People in general have an skewed idea of risk. Fireman in the UK quite often work in Hospitals on their night shift etc to make a bit of extra, and they are so used to people coming in a cropper they are amused when they work as a porter in the A and E/emergency ward and people are forever coming a cropper in unlikely ways.
A girl I worked with managed to get a paper cut on her eye. How do you manage it, what possible way can you get a piece of paper and manage to stick it in your eye? How is that possible?

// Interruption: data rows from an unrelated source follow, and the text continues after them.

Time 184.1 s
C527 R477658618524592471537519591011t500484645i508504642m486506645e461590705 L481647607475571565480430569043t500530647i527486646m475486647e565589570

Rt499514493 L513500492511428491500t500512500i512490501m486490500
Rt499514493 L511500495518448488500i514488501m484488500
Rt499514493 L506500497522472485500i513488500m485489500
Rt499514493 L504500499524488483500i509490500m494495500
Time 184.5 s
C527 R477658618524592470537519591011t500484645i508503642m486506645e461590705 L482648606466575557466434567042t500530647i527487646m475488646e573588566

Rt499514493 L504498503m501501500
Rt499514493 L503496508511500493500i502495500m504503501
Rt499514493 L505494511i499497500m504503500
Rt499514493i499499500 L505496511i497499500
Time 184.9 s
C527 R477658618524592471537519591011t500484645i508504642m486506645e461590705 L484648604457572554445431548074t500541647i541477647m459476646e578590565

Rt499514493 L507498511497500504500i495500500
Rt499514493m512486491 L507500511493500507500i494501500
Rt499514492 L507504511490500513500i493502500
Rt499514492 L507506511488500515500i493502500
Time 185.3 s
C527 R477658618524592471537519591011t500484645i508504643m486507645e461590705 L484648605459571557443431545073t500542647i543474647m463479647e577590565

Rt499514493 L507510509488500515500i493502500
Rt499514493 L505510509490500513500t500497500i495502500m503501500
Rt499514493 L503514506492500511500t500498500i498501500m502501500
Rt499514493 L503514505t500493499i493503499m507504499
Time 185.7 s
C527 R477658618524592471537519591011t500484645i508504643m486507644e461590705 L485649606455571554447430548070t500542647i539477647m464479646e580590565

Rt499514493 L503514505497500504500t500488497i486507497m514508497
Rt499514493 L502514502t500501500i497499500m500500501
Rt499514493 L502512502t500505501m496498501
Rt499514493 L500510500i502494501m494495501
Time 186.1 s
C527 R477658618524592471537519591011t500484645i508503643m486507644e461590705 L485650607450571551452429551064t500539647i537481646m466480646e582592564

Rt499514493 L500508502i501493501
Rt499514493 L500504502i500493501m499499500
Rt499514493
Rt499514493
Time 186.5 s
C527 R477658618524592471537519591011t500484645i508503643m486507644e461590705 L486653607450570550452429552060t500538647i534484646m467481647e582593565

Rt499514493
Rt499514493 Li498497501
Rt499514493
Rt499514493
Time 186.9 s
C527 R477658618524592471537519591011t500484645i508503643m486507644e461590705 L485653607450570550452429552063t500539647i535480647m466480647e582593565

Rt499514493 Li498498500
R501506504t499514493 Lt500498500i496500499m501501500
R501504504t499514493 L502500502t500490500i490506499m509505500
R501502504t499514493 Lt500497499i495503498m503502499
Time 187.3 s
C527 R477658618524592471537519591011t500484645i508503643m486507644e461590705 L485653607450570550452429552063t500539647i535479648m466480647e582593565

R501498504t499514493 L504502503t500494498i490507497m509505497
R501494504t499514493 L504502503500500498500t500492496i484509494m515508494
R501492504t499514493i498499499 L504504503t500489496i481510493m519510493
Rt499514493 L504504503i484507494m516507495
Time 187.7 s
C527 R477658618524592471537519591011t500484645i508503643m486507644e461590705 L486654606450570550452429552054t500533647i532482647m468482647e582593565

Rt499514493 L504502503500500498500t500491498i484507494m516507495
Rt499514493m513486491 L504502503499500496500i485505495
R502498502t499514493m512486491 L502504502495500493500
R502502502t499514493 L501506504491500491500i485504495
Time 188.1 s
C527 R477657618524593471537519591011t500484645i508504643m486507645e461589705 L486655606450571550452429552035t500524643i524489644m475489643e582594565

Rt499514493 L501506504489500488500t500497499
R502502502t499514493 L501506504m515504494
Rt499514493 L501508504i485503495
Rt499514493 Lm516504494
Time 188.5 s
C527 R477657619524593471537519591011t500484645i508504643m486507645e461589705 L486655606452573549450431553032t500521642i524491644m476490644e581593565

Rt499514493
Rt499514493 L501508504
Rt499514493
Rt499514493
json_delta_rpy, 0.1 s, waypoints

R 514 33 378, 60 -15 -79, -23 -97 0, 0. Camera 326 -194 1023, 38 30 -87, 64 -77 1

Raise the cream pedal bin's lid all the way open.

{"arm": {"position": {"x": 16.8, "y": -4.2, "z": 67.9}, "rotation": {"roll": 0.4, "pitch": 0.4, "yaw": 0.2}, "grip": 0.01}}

I also can read braille and a bit of British Sign Language for the deaf, because I worked with blind people and deaf people. But I am no expert but i can get by in British Sign Language. Don"t know American Sign cos didn't know any deaf when I lived in America, and don't know Hungarian Sign, so that is not very useful when I meet an Hungarian deaf, that I am signing in British and they are signing in Hungarian, that don't work too well
You are far more likely to be killed by a vending machine falling on you than you are by my second.-hand smoke. Your chances of drowning at sea are next to zero in Hungary (1 Hungarian drowned at sea last year, according the KSH, the Hungarian Office of National Statistics) so you are fairly safe in Hungary for not being drowned at sea. Fire is far more likely. Chainsaws are safer than sofas, only 24 people were admitted to hosptal from chainsaw injuries, 37 from injuries from their sofas.
You have to be careful with your sofa, they seem to be the most dangerous.